肆力就畝 曽無筋力 扣角將仕 既無甯識
無智在官 致譏空職 有貪素飡 遺誡尸食
濫竽姦行 已尤非直 雅頌美風 但聞周國
彼孔縱聖 栖遑不默 此余太頑 當從何則
欲進無才 將𨓤有逼 進退兩間 何夥歎息
いまでもそうだが、立身出世は親を喜ばしたりするけれども、せいぜい親の気持ちに添うだけのことである。本人がその気になっていればいいが、儒者が説く様な忠孝に値する親玉などめったにいるものではなく、たいがいヤクザか幇間である。こういうやからにも激しいバカ圧力の中で諫めなければならないと命じる儒教は、われわれを殺す気なのか。

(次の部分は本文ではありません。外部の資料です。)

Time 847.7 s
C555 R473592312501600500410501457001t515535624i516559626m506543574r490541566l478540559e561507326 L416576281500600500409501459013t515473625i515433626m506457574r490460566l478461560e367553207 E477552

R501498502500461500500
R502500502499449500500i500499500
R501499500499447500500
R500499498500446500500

就職を望む親たちの期待を裏切り出家することは勇気のいることだ。空海のむかしからそうだったのであり、彼だって、上の様な自分があたかも劣等生になったみたいな状態に落とし込まれていたに違いない。いまでも、野望を持ちながら「此余太頑 當從何則」と自分が従う理念と法則を見出せず、「欲進無才 將𨓤有逼 進退兩間 何夥歎息」(使えようとすればそんな才はなく、退いて生きようすれば圧を受ける、進むも退くも地獄で、ため息しかでてこんわ)と思っている大学院生は多い。本当は就職してからも、馬鹿馬鹿しい競争に晒されるから、大して違わないのであるが。

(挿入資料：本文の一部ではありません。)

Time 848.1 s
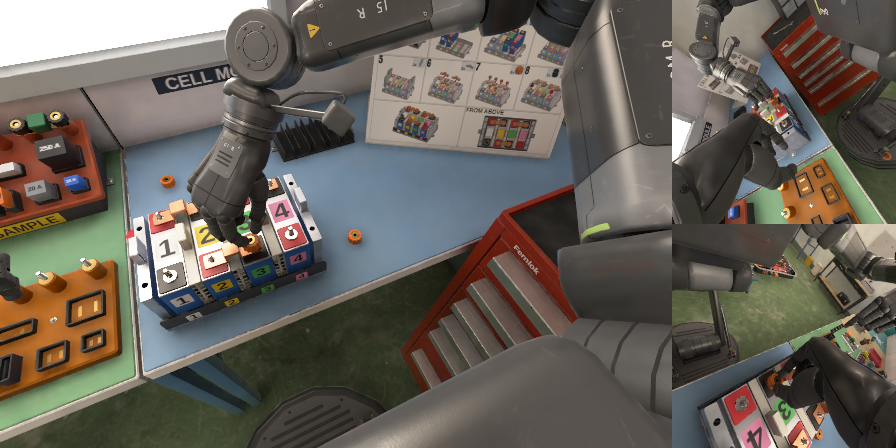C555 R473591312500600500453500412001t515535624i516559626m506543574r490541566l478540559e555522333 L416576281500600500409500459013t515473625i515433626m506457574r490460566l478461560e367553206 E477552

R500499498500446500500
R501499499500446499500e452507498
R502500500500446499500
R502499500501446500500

思想や文学の勉強はだいたい自分のしらない昔のことを思い出す作業である。我々の意識のありかたはほとんど進歩などしていない、昔から心と頭のいいやつはいいが、世の中はいつも悲惨で、みたいな身もふたもないことを思い出すことである。そうでないと、我々は自分しか知ることはない。ということは自分が生きてきた時間が成長のように感じられるそのままに、人間も社会も国家も進歩しているとなんとなく考えてしまう。人文系はある意味で時間の流れを消去する残酷さをもつ。しかしそれが上の様な、労働=報恩の地獄からの自由でもある訳である、我々個人にとっても国家にとっても。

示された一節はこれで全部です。